When conducting Relative Valuation it is important to remember the key attributes of each step.

First, select relevant metrics that you want to analyze the company upon. Second is to compare the company on selected metrics against itself, competitors, and market. Remember that only a combination and a mix of different metrics and companies that you compare it to will give you an accurate picture of the company's performance. The problem is that the P/E, ROE, or operating margin can remain below or above the market average for a prolonged period of time.

Comparison of a single stock net income, its P/E, and its share price against relevant market aggregated data will provide you with relative valuation insight and helps to explain why the company share price may be going down, even though the corporation is performing well or the other way around, why it might go up, even though earnings are below expectations.

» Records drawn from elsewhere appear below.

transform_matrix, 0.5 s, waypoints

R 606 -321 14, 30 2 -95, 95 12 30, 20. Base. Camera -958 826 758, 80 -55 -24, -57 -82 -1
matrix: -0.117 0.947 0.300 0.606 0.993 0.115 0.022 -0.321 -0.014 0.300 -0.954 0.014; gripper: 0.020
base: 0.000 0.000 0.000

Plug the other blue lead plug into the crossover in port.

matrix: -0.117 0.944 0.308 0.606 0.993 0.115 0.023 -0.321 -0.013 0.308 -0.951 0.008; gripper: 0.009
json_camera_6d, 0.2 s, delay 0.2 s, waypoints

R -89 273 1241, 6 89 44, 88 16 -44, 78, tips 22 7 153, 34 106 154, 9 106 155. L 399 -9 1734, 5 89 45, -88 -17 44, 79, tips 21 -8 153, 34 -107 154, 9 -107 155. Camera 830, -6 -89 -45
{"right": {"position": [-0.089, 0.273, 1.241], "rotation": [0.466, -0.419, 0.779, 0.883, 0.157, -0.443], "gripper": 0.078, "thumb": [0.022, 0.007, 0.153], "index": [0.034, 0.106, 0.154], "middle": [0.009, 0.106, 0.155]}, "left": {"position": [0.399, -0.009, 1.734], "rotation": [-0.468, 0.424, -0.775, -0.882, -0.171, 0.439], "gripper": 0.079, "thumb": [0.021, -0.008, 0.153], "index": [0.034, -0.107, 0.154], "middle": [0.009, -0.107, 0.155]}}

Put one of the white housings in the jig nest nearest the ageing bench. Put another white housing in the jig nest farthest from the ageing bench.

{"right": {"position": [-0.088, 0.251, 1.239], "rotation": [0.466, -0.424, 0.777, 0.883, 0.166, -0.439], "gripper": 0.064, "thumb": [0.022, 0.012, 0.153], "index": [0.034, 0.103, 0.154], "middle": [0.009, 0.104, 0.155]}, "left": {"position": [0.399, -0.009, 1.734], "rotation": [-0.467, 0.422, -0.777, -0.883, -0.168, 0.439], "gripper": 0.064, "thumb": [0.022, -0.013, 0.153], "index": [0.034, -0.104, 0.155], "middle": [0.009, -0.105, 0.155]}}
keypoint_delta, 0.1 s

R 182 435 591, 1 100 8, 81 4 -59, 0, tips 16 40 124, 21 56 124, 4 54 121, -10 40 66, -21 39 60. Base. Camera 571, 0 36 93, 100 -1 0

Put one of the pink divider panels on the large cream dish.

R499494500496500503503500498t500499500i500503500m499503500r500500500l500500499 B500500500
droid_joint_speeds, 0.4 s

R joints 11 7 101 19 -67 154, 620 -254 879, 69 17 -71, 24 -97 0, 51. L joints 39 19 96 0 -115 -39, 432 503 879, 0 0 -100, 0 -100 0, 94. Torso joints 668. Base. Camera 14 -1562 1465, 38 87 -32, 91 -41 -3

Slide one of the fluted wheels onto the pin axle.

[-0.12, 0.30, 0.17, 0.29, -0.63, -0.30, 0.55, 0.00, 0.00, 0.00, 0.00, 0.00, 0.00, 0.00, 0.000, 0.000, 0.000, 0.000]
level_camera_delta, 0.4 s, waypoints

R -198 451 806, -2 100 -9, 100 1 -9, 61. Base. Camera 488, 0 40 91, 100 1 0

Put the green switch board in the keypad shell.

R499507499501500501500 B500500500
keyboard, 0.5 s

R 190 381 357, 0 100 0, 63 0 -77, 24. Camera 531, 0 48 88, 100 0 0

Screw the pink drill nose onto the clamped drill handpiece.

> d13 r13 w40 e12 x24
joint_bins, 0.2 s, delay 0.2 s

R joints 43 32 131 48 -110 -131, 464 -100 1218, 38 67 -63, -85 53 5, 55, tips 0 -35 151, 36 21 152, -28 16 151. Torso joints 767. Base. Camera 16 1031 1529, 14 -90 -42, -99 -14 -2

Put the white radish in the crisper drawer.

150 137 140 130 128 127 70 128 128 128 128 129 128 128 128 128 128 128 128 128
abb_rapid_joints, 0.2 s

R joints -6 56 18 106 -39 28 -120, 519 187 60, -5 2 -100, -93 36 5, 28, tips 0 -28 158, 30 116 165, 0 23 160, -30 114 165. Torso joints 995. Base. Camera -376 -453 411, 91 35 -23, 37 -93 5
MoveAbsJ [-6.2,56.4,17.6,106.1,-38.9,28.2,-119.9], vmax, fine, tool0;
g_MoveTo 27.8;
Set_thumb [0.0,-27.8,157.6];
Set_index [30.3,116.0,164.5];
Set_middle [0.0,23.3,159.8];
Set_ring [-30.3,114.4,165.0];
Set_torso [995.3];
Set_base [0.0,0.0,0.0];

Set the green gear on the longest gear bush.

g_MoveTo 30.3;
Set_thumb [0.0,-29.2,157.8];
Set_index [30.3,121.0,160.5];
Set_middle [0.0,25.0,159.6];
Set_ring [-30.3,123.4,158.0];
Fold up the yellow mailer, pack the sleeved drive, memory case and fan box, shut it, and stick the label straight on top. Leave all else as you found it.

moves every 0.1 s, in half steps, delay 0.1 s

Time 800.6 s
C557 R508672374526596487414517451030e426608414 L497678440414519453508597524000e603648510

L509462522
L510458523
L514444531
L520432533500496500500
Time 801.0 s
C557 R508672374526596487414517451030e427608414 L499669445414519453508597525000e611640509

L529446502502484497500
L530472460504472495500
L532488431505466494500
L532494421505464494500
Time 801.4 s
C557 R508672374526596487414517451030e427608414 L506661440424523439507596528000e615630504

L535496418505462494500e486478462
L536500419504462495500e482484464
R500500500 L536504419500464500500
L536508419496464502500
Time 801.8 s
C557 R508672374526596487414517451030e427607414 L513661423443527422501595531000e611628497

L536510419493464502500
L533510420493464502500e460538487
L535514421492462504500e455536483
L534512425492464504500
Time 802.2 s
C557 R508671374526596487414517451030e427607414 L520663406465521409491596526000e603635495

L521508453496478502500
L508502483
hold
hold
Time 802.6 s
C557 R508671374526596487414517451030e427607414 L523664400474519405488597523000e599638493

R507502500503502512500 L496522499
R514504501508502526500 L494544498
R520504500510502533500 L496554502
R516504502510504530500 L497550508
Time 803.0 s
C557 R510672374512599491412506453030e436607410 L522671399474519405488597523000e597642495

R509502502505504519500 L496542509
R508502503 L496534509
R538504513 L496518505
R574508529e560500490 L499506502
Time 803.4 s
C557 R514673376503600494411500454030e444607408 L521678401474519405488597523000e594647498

This chart graph S&P 500 for the past twenty years. When looking at the overall valuation against the P/E ratio, it is clear that the index has been highly overvalued during the dot-com bubble with price above P/E ratio. Then there was a decrease in P/E and an increase in price leading up to the financial crisis in 2007/09. From 2010 the aggregated valuation of the index has risen more steeply than the P/E ratio. Why? Because the earnings estimate has increased. Overall, when analyzing a company, it is important to look at all the metrics in context to its relative valuation.